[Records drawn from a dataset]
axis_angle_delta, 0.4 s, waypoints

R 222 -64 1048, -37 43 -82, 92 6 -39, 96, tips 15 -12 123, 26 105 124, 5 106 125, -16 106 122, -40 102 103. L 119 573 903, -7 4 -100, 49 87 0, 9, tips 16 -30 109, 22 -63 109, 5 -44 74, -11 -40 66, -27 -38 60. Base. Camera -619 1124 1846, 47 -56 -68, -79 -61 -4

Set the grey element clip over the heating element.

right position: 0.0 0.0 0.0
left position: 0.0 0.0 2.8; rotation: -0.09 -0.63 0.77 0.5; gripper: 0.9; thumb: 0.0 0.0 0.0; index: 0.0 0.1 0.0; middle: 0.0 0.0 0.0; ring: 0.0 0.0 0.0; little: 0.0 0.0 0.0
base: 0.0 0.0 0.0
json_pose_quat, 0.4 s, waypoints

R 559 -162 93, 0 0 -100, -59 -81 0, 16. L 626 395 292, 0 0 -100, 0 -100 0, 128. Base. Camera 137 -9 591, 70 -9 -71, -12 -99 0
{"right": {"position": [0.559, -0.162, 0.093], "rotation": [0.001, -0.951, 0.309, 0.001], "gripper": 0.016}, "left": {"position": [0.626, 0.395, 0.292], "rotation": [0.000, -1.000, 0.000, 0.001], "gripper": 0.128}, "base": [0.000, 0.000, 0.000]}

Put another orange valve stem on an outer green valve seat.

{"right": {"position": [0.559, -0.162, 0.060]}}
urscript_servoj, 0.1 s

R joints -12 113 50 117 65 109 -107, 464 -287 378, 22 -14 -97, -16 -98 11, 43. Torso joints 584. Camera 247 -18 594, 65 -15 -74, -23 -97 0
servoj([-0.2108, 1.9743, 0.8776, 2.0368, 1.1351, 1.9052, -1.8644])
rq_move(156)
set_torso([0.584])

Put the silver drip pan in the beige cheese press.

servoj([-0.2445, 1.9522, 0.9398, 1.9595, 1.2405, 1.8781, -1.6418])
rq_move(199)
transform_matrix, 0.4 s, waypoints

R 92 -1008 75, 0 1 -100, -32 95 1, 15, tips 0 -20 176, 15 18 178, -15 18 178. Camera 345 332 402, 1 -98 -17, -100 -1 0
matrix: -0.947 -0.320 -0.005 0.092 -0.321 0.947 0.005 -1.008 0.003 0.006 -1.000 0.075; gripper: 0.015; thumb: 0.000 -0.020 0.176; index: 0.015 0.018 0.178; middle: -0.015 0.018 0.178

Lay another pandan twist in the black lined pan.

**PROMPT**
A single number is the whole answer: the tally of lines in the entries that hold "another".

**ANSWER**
2